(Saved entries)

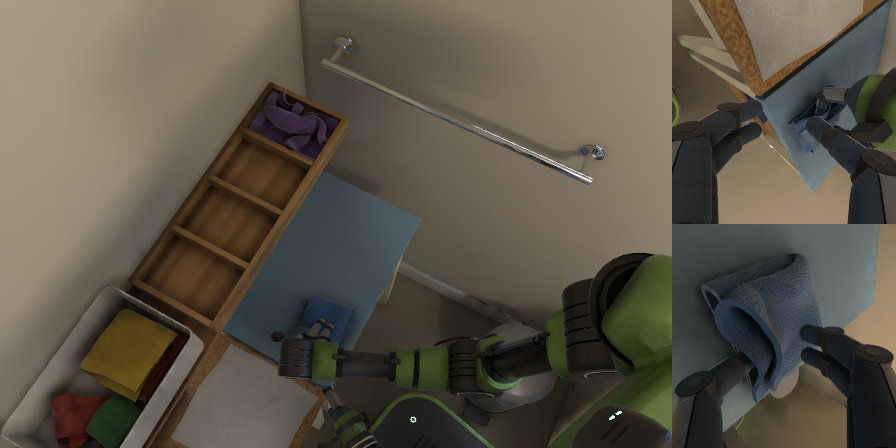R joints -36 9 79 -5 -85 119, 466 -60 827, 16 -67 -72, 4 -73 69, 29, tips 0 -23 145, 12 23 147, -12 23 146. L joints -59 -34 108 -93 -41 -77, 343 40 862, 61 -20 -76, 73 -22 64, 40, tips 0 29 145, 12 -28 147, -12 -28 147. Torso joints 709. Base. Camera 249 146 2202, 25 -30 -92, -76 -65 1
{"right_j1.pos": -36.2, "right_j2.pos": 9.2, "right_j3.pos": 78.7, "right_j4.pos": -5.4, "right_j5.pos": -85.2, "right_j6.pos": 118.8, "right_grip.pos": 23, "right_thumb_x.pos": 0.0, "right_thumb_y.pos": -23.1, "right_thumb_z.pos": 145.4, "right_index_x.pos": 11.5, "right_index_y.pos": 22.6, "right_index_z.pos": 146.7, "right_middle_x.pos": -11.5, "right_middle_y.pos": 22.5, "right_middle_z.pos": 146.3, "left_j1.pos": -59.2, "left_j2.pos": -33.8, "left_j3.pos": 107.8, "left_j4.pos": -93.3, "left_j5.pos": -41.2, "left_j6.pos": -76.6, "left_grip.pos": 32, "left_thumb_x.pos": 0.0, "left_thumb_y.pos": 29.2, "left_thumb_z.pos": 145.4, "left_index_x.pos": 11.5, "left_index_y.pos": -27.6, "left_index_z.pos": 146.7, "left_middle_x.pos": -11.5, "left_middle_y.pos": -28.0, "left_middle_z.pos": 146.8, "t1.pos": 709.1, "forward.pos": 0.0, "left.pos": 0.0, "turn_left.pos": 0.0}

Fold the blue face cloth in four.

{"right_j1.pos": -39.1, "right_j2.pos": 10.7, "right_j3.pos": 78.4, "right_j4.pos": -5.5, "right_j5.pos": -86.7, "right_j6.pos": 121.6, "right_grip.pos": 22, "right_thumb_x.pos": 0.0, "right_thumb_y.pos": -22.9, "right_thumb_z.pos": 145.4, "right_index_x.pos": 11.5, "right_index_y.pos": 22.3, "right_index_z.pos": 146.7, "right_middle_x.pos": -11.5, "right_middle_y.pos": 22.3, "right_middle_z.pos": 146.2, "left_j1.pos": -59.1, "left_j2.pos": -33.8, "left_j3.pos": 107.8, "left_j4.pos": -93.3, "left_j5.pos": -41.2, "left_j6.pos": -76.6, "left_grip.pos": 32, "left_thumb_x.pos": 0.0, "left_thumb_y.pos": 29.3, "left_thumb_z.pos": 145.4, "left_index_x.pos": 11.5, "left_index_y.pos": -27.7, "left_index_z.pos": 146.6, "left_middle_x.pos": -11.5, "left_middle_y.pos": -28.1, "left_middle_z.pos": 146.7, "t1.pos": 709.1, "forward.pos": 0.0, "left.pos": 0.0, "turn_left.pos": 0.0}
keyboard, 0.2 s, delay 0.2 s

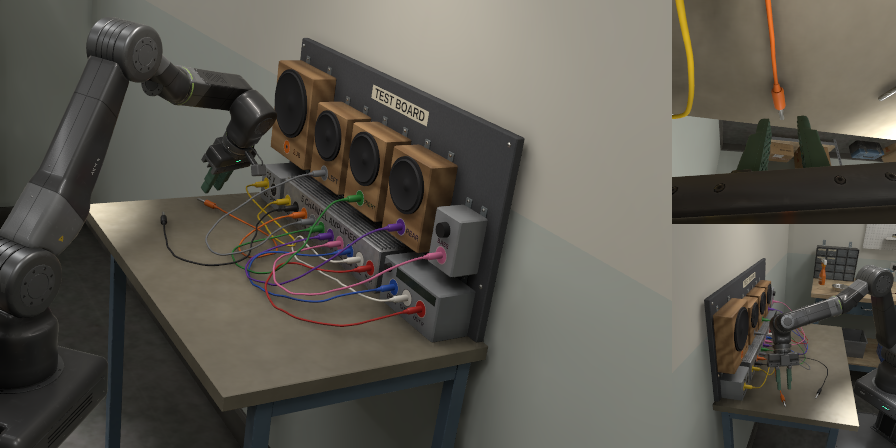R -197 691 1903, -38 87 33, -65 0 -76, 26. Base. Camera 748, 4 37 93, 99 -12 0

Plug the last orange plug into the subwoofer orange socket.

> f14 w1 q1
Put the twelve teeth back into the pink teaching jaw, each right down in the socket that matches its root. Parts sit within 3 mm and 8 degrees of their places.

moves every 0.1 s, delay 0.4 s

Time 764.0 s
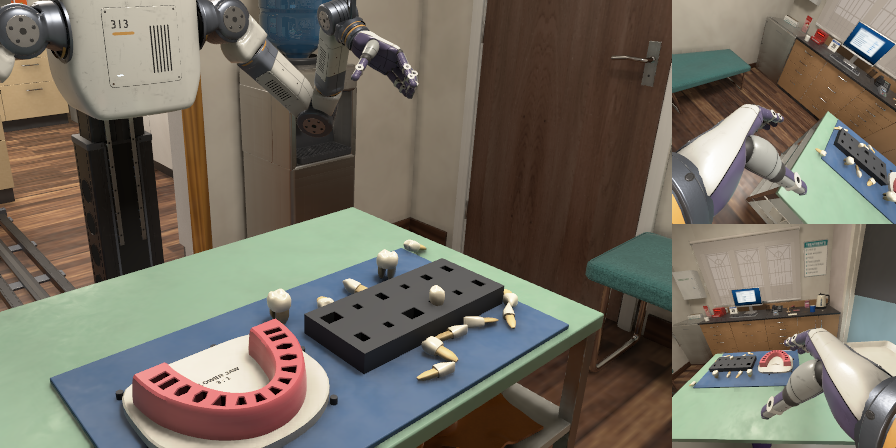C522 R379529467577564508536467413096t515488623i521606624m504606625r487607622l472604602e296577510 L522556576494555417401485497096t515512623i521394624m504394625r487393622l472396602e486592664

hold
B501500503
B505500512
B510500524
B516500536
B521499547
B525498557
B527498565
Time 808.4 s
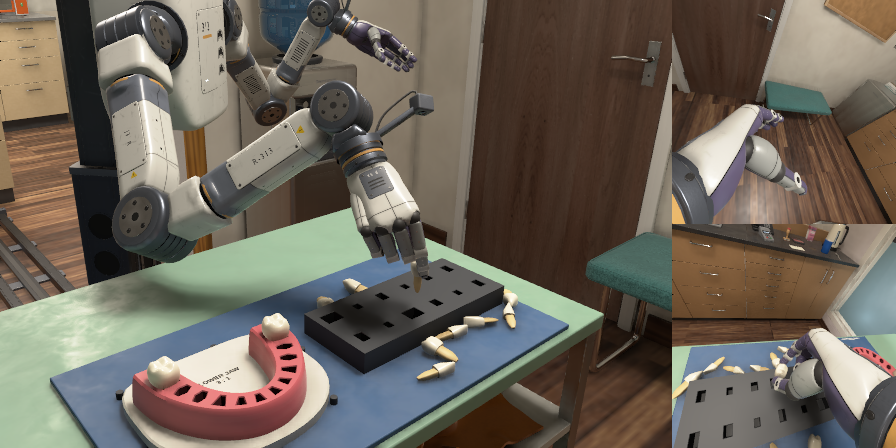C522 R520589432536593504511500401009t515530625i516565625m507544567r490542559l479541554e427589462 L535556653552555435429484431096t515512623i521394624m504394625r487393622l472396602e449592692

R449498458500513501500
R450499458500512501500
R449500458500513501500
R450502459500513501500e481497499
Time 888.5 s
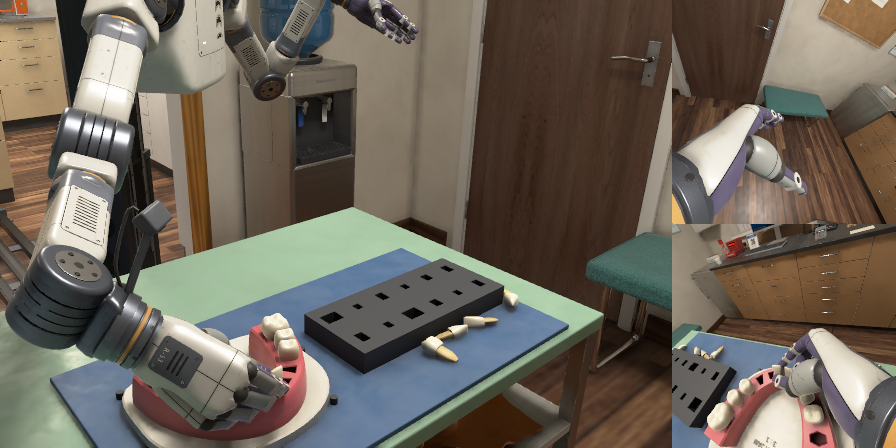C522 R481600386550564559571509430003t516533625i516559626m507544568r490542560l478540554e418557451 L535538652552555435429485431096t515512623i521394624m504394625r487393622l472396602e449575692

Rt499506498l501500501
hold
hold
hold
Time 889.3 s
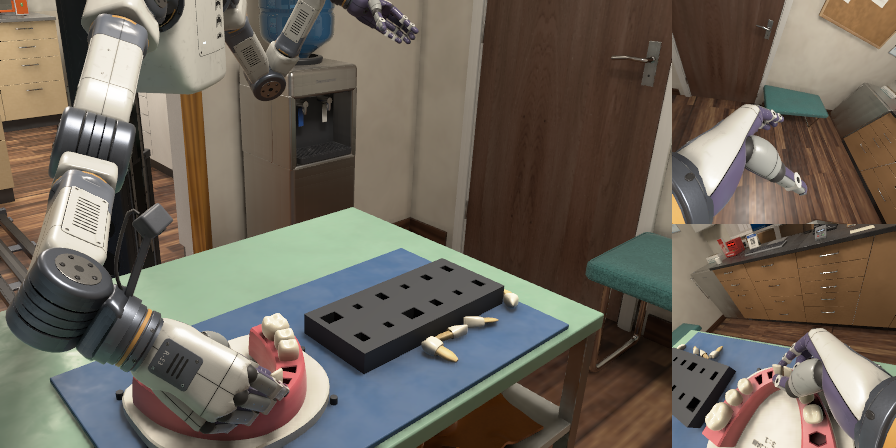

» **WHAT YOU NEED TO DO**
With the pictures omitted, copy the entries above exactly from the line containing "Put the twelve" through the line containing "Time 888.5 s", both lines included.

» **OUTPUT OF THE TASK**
Put the twelve teeth back into the pink teaching jaw, each right down in the socket that matches its root. Parts sit within 3 mm and 8 degrees of their places.

moves every 0.1 s, delay 0.4 s

Time 764.0 s
C522 R379529467577564508536467413096t515488623i521606624m504606625r487607622l472604602e296577510 L522556576494555417401485497096t515512623i521394624m504394625r487393622l472396602e486592664

hold
B501500503
B505500512
B510500524
B516500536
B521499547
B525498557
B527498565
Time 808.4 s
C522 R520589432536593504511500401009t515530625i516565625m507544567r490542559l479541554e427589462 L535556653552555435429484431096t515512623i521394624m504394625r487393622l472396602e449592692

R449498458500513501500
R450499458500512501500
R449500458500513501500
R450502459500513501500e481497499
Time 888.5 s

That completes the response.